What is the best way to best in the UK?

The best way to best in the UK involves comparing your options carefully, considering both costs and benefits. Start by researching reputable providers, checking eligibility requirements, and reading recent customer reviews. For financial products, always verify FSCS protection and compare APRs or AERs to get the true picture of costs or returns. Remember that what works best depends on your individual circumstances, so take time to assess your specific needs before making a decision.

How long does it take to see results when you best?

The timeline for seeing results when you best varies depending on the specific product or service and your personal circumstances. Some financial products show immediate benefits, while others like credit building or savings growth take months or years to show significant impact. It’s important to set realistic expectations and track your progress regularly. Consistency is key – whether you’re making regular savings deposits, maintaining low credit utilisation, or following a repayment plan, sticking with your approach over time will yield the best outcomes.

Is it worth it to best considering current UK market conditions?

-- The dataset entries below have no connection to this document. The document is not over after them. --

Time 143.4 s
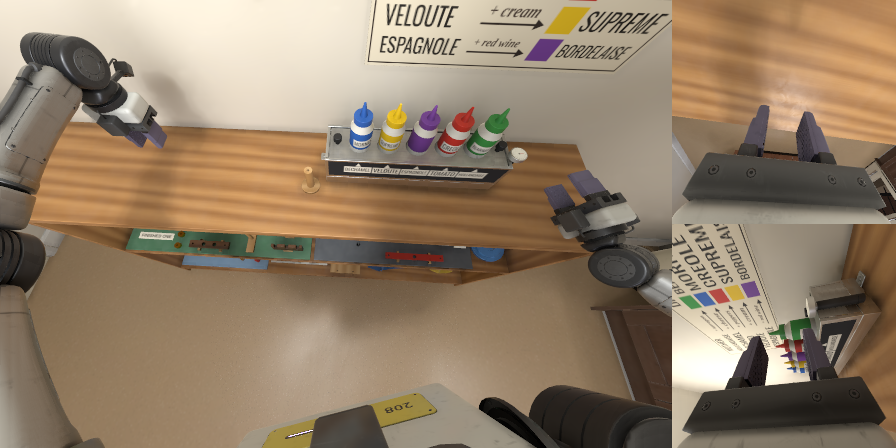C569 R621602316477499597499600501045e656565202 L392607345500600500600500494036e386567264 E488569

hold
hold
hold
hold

Whether it’s worth it to best in the current UK market depends on your individual financial situation, goals, and risk tolerance. With interest rates and economic conditions fluctuating, it’s essential to do thorough research and consider both short-term benefits and long-term implications. Look for products with FSCS protection where applicable, compare total costs rather than just headline rates, and consider how the decision fits into your broader financial plan. Consulting with a qualified financial adviser can provide personalised guidance based on your specific circumstances.

What should I look for when choosing a best provider in the UK?

When choosing a best provider in the UK, prioritise FSCS protection for eligible products, transparent fee structures, and strong customer service ratings. Compare the total cost of ownership, including any hidden fees or charges, and check independent reviews from trusted sources like Which?, MoneySavingExpert, or the Financial Ombudsman Service. Consider whether the provider offers the specific features you need, such as online management, mobile apps, or specialist support. Don’t forget to verify that they’re authorised and regulated by the Financial Conduct Authority (FCA) where required.

Always check the FCA Financial Services Register to confirm a provider’s authorisation status before proceeding.

How can I maximise the benefits when I best?

To maximise benefits when you best, start by fully understanding the terms and conditions of your chosen product or service. Set up regular reviews to ensure it continues to meet your needs as circumstances change. For savings accounts, consider laddering your deposits or switching to better rates when introductory periods end. For credit products, maintain low utilisation and perfect payment history to improve your credit score over time. Always keep emergency funds separate and accessible, and never hesitate to switch providers if you find a significantly better deal elsewhere – loyalty rarely pays in personal finance.